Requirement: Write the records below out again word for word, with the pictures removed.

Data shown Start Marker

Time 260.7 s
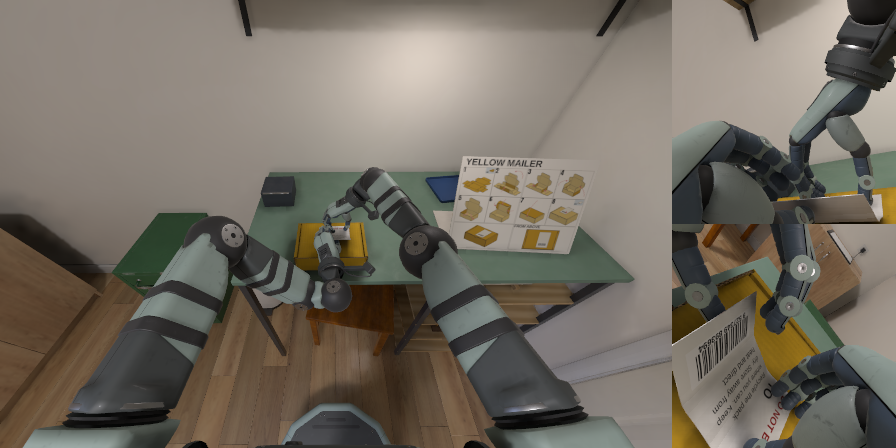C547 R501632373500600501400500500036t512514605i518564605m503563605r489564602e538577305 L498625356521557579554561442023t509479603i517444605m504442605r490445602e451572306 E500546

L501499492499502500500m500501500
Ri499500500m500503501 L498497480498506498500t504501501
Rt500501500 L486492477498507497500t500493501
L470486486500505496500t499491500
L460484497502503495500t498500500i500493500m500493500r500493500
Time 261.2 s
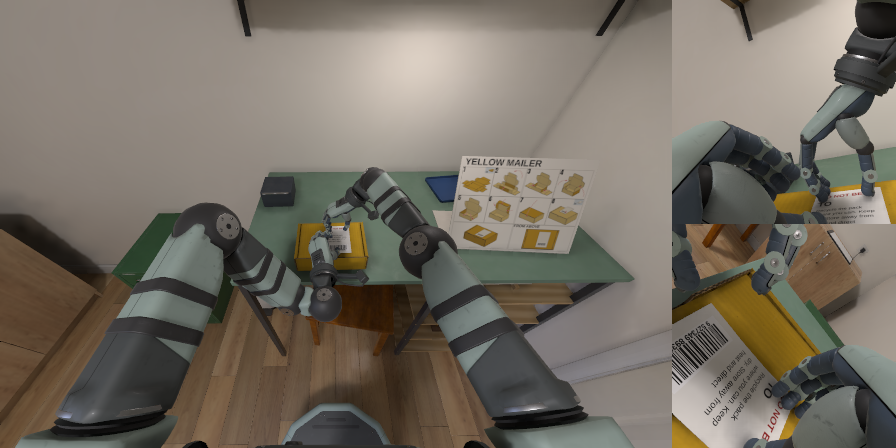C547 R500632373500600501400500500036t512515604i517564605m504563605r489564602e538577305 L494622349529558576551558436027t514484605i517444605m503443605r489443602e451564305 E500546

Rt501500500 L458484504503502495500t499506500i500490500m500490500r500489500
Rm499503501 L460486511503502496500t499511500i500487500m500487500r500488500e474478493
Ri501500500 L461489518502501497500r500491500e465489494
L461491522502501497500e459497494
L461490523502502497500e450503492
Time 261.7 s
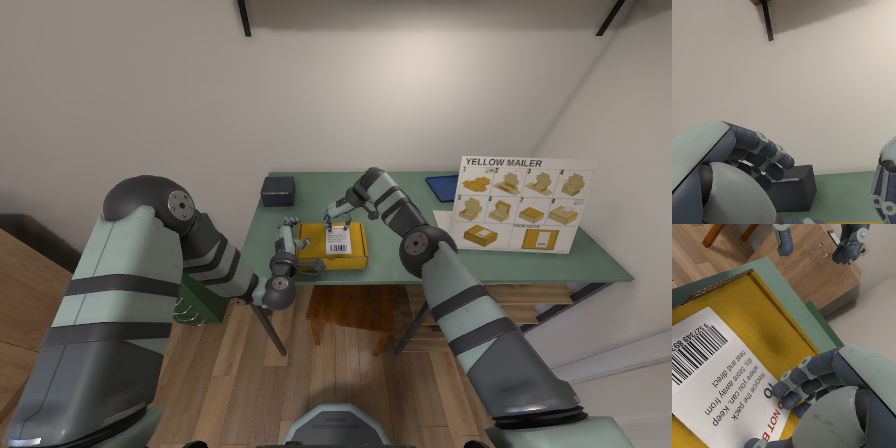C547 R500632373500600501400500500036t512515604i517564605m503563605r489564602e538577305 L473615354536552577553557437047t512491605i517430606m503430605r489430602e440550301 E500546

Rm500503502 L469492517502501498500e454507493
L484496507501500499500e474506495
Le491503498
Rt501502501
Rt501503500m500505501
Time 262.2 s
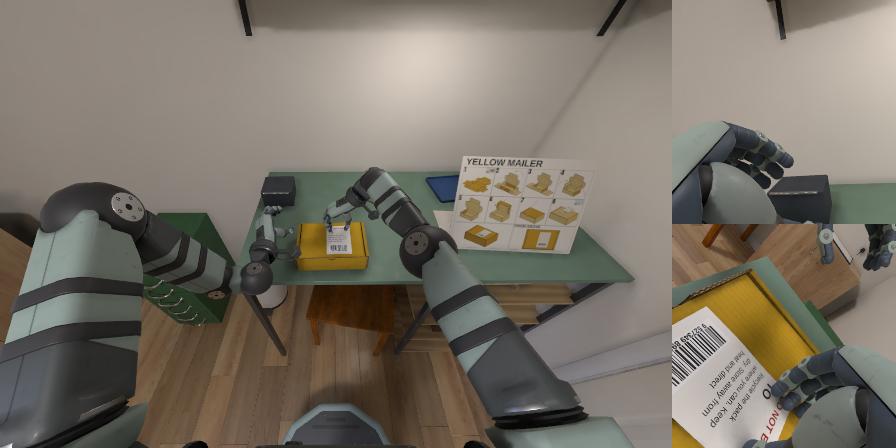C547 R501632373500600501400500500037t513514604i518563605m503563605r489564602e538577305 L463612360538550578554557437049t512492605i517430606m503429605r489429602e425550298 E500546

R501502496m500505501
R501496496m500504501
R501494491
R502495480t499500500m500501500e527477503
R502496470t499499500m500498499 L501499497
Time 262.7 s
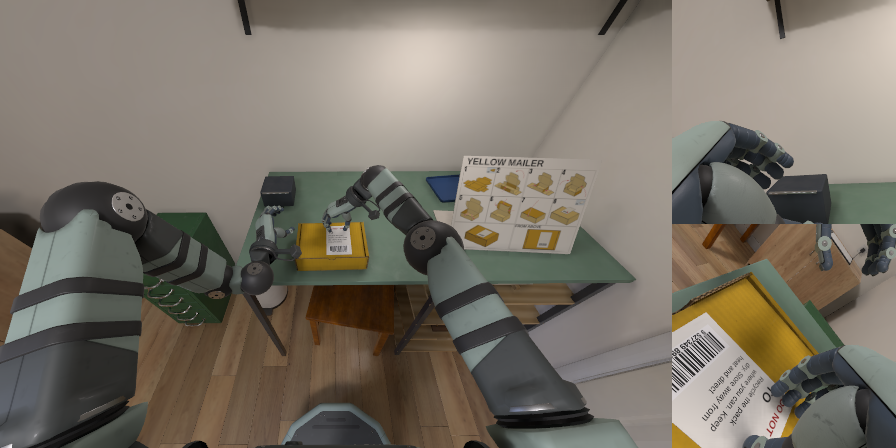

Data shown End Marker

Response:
Time 260.7 s
C547 R501632373500600501400500500036t512514605i518564605m503563605r489564602e538577305 L498625356521557579554561442023t509479603i517444605m504442605r490445602e451572306 E500546

L501499492499502500500m500501500
Ri499500500m500503501 L498497480498506498500t504501501
Rt500501500 L486492477498507497500t500493501
L470486486500505496500t499491500
L460484497502503495500t498500500i500493500m500493500r500493500
Time 261.2 s
C547 R500632373500600501400500500036t512515604i517564605m504563605r489564602e538577305 L494622349529558576551558436027t514484605i517444605m503443605r489443602e451564305 E500546

Rt501500500 L458484504503502495500t499506500i500490500m500490500r500489500
Rm499503501 L460486511503502496500t499511500i500487500m500487500r500488500e474478493
Ri501500500 L461489518502501497500r500491500e465489494
L461491522502501497500e459497494
L461490523502502497500e450503492
Time 261.7 s
C547 R500632373500600501400500500036t512515604i517564605m503563605r489564602e538577305 L473615354536552577553557437047t512491605i517430606m503430605r489430602e440550301 E500546

Rm500503502 L469492517502501498500e454507493
L484496507501500499500e474506495
Le491503498
Rt501502501
Rt501503500m500505501
Time 262.2 s
C547 R501632373500600501400500500037t513514604i518563605m503563605r489564602e538577305 L463612360538550578554557437049t512492605i517430606m503429605r489429602e425550298 E500546

R501502496m500505501
R501496496m500504501
R501494491
R502495480t499500500m500501500e527477503
R502496470t499499500m500498499 L501499497
Time 262.7 s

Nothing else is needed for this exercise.